Friday, March 06, 2009

Not a record to be proud of

Twenty-nine days without a post.

Not a sign of spiritual or emotional solidity, to be sure. Which, I guess, is what a friend would call "the God's honest truth of the matter."

My blogging absence started with not feeling quite well - a winter cold that turned into a sinus infection, then into a series of bloody noses and all kinds of plague-like symptoms that even grossed me out, at times. Started right about the time I signed up for a year of YMCA membership - which really annoyed me, at times. Sadly, however, I literally was too exhausted to even care, most days.

And then the announcement that we've been afraid of for more than a year came out: The Evil Empire will be closing our office by December 31st, and will be outsourcing our operation to their operations in Mumbai, India. The original target for the "transition" was originally in the June-to-September timeframe. But our offshore operations ended up with a surplus of India folks who have "transitioned" from another team (one of our clients, a national department-store firm, went bankrupt and ceased operations in December).

So we are creating "standard operating procedures" or SOPs (euphemism for idiot-proof job guides at the "...and the monkey pushes the button..." level of detail), and have begun the process of actually training the men and women who will be taking our jobs. I wish that I could say that I have been a resentment-free, willing participant in this process, but I have found more than a couple days when it took every fiber in my being to walk from the bedroom to the kitchen and sign on to the network at The Empire. (Could I call this chapter in my life The Empire Strikes Back, I wonder?...)

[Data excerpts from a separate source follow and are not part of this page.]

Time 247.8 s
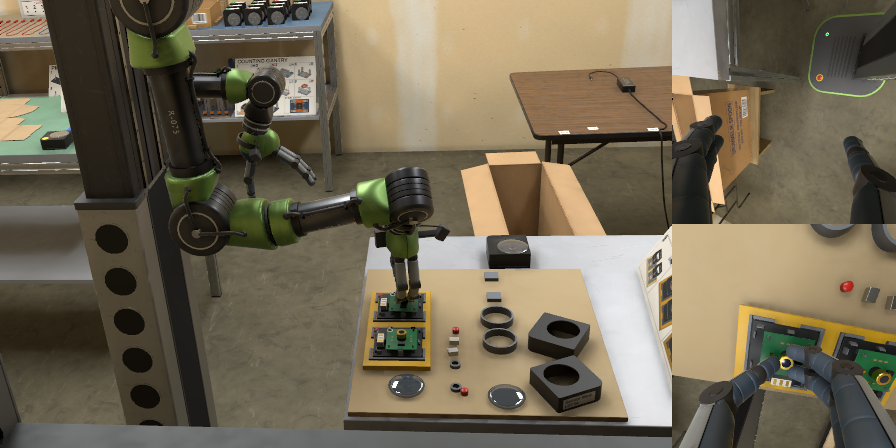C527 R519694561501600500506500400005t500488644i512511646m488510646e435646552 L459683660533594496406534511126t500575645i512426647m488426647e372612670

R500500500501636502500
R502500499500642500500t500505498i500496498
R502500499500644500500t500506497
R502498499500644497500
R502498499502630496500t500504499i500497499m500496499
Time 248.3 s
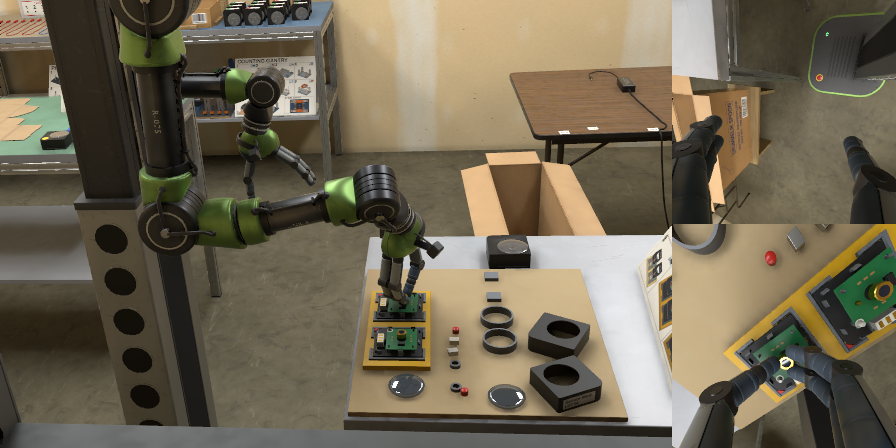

Then, my sister and brother-in-law have been even sicker than I have been - having both the respiratory and gastro-intestinal varieties of plague. Jeff is still without a job - although Sue has been sending out resumes and doing what she can. But she has been struggling with her own health, and both the advancing symptoms of fibromyalgia and the ongoing financial burdens of the now-abandoned condo (keeping enough heat on to keep pipes from freezing has still cost them almost $200 a month in this bitterly cold winter).

We do not have winters like my Canadian brothers and sisters - not even like br'er Ben up in Lansing. But the consensus of the long-timers here is that this has been the longest stretch of below-freezing weather that northwest Ohio has had in many a long year (some would say back to the epic Blizzard of '78). That has probably contributed to my bear-in-a-cave syndrome. Being sick and cold and cranky is not a pretty combination, even in a man of great character. In a whiney, self-centered bear like me, it's not been pretty at all.

But there is still much to celebrate.

Chris started his new job at a local hobby center at the end of January, and is vastly happier with his days and nights than he ever was with The Spawn of Satan Hotel. He has had a couple dances with his someday-future dream job in Champaign, but a recent trip there basically told him that the dream will still be deferred a while longer. However, our relationship remains strong, and I still thank God that this wonderful guy is in my life.

After a long-ish drought, a young man has asked me to sponsor him in the recovery process, and that has loosened some of the spiritual logjam in my soul. (I was beginning to believe that somehow I'd lost whatever it was that was attractive in sobriety, and nobody "wanted what I had." Thankfully, that doesn't seem to be the case...)

I wish I could find a faith community in which I could feel comfortable; partly I have resisted because of Chris' Sunday schedule, but to be honest, I just don't want to get into it, right now. But as Ash Wednesday came and went, I have to admit to missing the sounds of the "Holden Evening Prayer" and being a part of a caring face-to-face community of believers.

The liturgical calendar says that it is Lent - but it seems like the Easter Vigil - somewhere between crucifixion and resurrection. A time of waiting, a time of not knowing the answers, hoping for recreation, for new life. And, for now, a time for "trudging the road" - even when it seems like it is covered with cold molasses.

One day at a time, one trudging step at a time, trusting that we are moving forward - even when we cannot see the way.

4 comments:

Peter said...

Yep. And I like the r/c Piper Cub model in the pic, Steve Man. Getting a major urge to loiter in a hobby shop, just like when I was a teen.

Your post reminds me of Coleridge's Rime of the Ancient Mariner, in which the cursed protagonist offers a spontaneous blessing to some creatures ("unawares"), and his torment is eased. I think that a blessing came to you in yours. Not that you're a "creature"! :)

Hope said...

Good to hear your voice again Steve. Hugs to you across the miles today.

Erin said...

I'm sorry that so much has been so difficult. I frankly can't even imagine having to train my replacement in that kind of context. You're a better man than I. Well... you know what I mean ;)

Pausing to pray for you and yours...

Vic Mansfield said...

And I'm late in catching up on my blog reading. Good to hear about what's gonig on. Hope the health is better now. Blessings and cheers.